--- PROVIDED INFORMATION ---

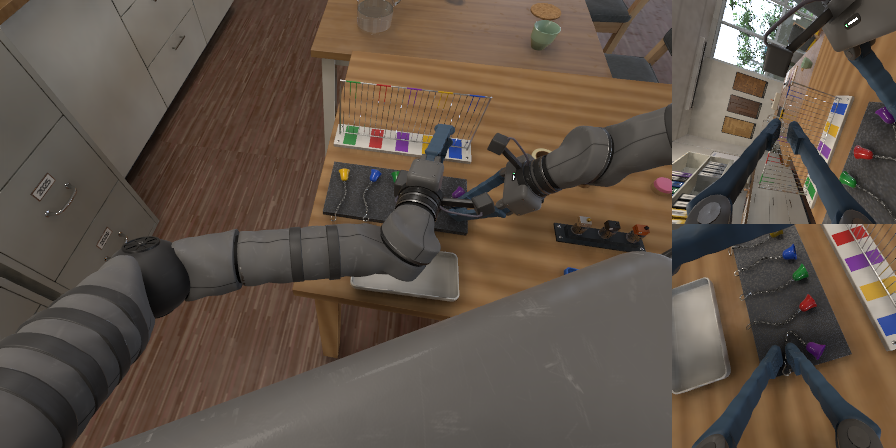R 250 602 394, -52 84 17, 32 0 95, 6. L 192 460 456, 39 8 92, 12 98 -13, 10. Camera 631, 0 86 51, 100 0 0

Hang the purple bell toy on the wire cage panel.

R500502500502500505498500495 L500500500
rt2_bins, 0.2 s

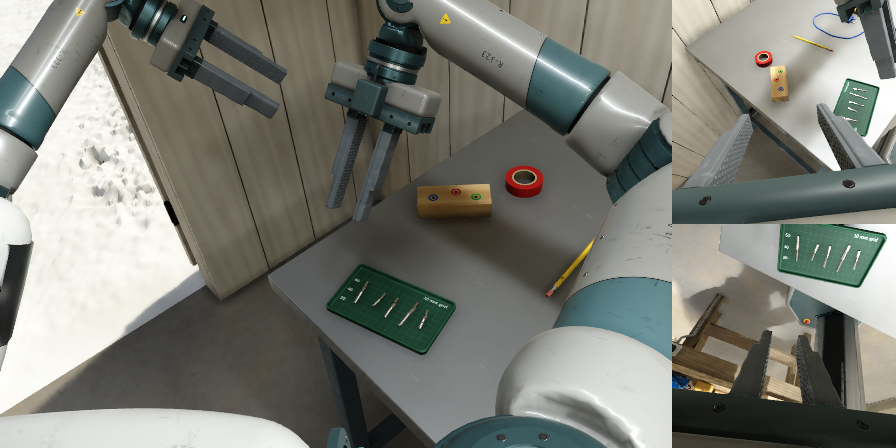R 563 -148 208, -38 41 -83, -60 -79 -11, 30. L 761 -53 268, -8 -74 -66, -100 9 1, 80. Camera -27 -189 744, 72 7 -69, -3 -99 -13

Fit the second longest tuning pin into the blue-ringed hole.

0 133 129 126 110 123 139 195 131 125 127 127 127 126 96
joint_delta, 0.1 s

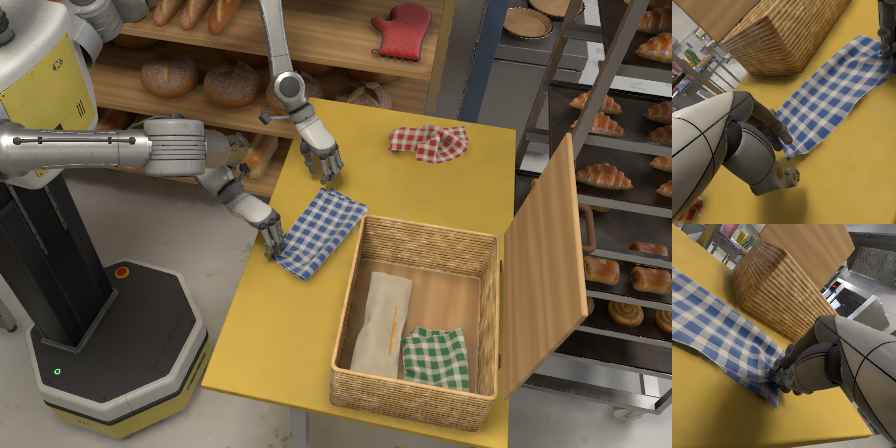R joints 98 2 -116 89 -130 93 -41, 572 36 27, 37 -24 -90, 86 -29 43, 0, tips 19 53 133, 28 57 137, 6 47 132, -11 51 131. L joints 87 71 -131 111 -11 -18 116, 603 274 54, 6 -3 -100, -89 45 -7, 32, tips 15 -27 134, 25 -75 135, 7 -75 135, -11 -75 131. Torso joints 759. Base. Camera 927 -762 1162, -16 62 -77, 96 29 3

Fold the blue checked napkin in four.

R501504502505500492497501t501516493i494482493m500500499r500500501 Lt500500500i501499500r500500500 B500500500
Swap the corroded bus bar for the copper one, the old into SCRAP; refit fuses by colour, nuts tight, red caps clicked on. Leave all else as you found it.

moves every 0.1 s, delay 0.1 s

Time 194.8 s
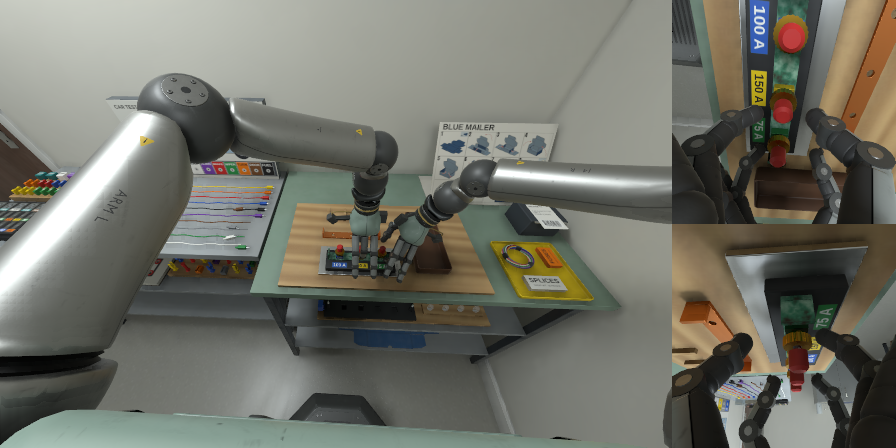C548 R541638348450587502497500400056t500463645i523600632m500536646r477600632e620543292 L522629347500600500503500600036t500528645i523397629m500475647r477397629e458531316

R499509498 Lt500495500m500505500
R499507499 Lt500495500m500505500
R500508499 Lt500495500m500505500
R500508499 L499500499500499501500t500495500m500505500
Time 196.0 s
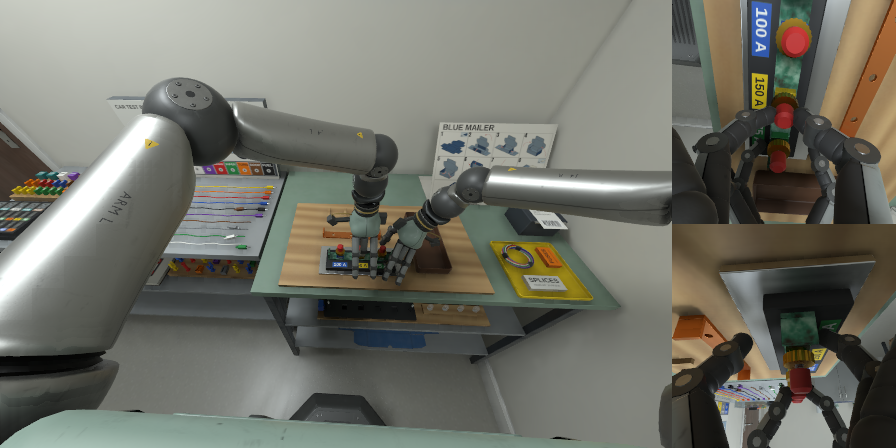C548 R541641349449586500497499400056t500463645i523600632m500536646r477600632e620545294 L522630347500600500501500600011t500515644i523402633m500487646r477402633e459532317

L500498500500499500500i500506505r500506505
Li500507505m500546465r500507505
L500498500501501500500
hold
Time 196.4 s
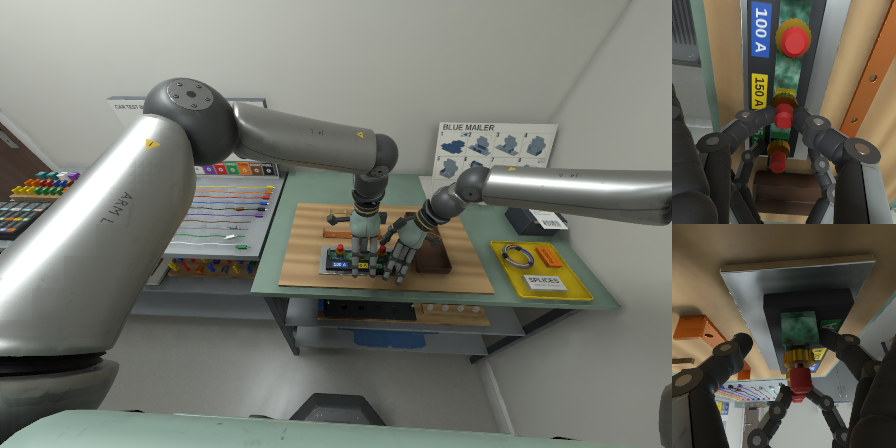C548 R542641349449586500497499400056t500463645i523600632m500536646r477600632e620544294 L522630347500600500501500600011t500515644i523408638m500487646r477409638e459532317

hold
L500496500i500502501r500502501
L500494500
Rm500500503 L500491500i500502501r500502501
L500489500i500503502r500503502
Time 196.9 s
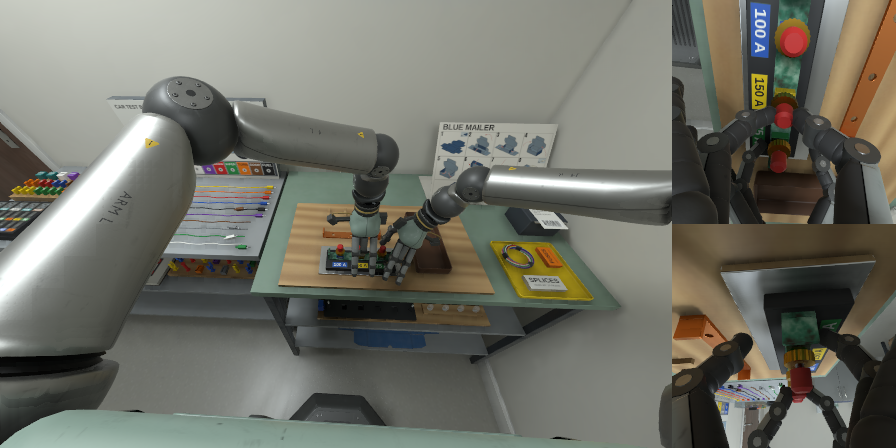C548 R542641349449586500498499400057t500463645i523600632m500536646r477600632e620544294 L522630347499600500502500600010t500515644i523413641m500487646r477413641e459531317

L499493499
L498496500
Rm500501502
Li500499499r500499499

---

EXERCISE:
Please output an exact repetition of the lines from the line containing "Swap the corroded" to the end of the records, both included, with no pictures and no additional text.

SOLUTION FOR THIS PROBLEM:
Swap the corroded bus bar for the copper one, the old into SCRAP; refit fuses by colour, nuts tight, red caps clicked on. Leave all else as you found it.

moves every 0.1 s, delay 0.1 s

Time 194.8 s
C548 R541638348450587502497500400056t500463645i523600632m500536646r477600632e620543292 L522629347500600500503500600036t500528645i523397629m500475647r477397629e458531316

R499509498 Lt500495500m500505500
R499507499 Lt500495500m500505500
R500508499 Lt500495500m500505500
R500508499 L499500499500499501500t500495500m500505500
Time 196.0 s
C548 R541641349449586500497499400056t500463645i523600632m500536646r477600632e620545294 L522630347500600500501500600011t500515644i523402633m500487646r477402633e459532317

L500498500500499500500i500506505r500506505
Li500507505m500546465r500507505
L500498500501501500500
hold
Time 196.4 s
C548 R542641349449586500497499400056t500463645i523600632m500536646r477600632e620544294 L522630347500600500501500600011t500515644i523408638m500487646r477409638e459532317

hold
L500496500i500502501r500502501
L500494500
Rm500500503 L500491500i500502501r500502501
L500489500i500503502r500503502
Time 196.9 s
C548 R542641349449586500498499400057t500463645i523600632m500536646r477600632e620544294 L522630347499600500502500600010t500515644i523413641m500487646r477413641e459531317

L499493499
L498496500
Rm500501502
Li500499499r500499499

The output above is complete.